I remember the tiny, upturned nose; the rapid infant breaths.

And I remember that my Creator is not like me. With this project, I course-correct by adding or dropping missing stitches as I come across them. On row 88, I still refer to the now-tattered pattern sheet to tell me which way to weave next.

But in Him — ah, in Him! — all things hold together: the infinitesimal dance of atoms to the incomprehensibly large working together of everything for “the good of those who love Him, who are called according to His purpose.” From that immeasurably precious baby’s first day to her last; from the fluttering of her eyelids in the umpteenth cycle of REM sleep to the dreams that no scientist can explain. He holds all things together. Even me.

I know I’m better at remembering this in the spring, when every day brings a new sliver or shoot up from a reawakened earth teeming with new life. The ache for that season rises from the core of my winter-muddled bones, and deeper still, I know I hunger for something even more alive and glorious than a midsummer garden. But until then, I want to say — what? 

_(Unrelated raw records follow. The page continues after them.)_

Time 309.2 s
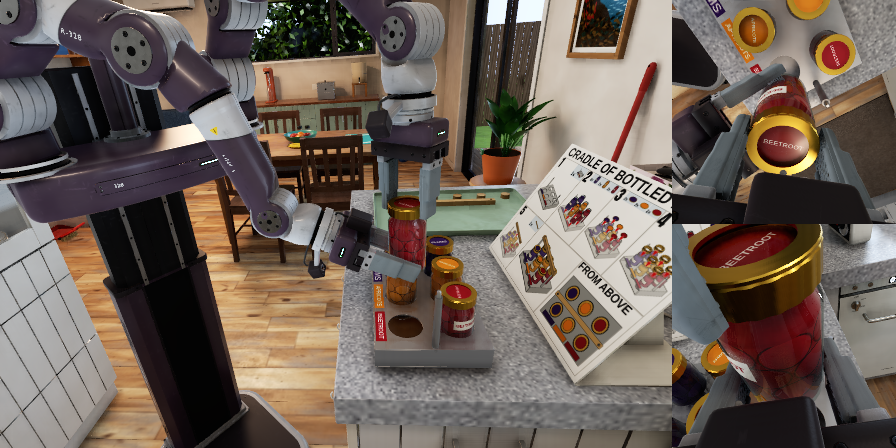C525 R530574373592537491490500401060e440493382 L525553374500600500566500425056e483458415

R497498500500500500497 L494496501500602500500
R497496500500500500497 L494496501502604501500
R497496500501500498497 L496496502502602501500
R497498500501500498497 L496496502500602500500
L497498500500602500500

Until then, impatient self: this.

The work of one stitch at a time, one unit, one row. Through the slow-paced rhythm of purling, yarn-overing and slip-stitching, of interlocking these loops of yarn the color of sugared violets, I wait for the unfolding of beauty that can only be guessed from the dots and lines of the pattern guide.

For He holds all things together, without my aid, and my hands are thus freed to move for the sake of someone else.

Knit the right side. Flip. Knit the wrong side.

Sit at the desk. Send the seasonal newsletter. Listen. Write.

Work with what you have, with the purpose of casting a mantle of warmth and invitation around another’s shoulders, even when the words only come in twists and knots. Work, and remember that in all the fretful unraveling and re-stitching that must be done, underneath are the Everlasting Arms.

I sit and knit; the girls pass by from time to time, gently picking up the ball and turning it in their hands. “What are you making?”

“You’ll see when it’s finished,” I say again, smiling.

As will I.

 

 

 

 

 

2 comments

  1. Amy, Yes, soon and very soon we are going to see the King… you are persevering, and that is victory. Praying right now for you, I hope you received the book ‘Spurgeon’s Sorrows” I had sent from Amazon. Reading your post made me think even more it might be strengthening… With much love Debbir

    1. Debbie, how very kind! And oh, dear; may I ask when you sent the package? If you sent it to the PO Box on the newsletter, I’ve recently realized I let that box subscription lapse, and neglected to update it on the letter (off to fix that right now). I do hope the package makes its way back to you, at least. My apologies for the confusion, and thank you so much for your thoughtfulness and prayers.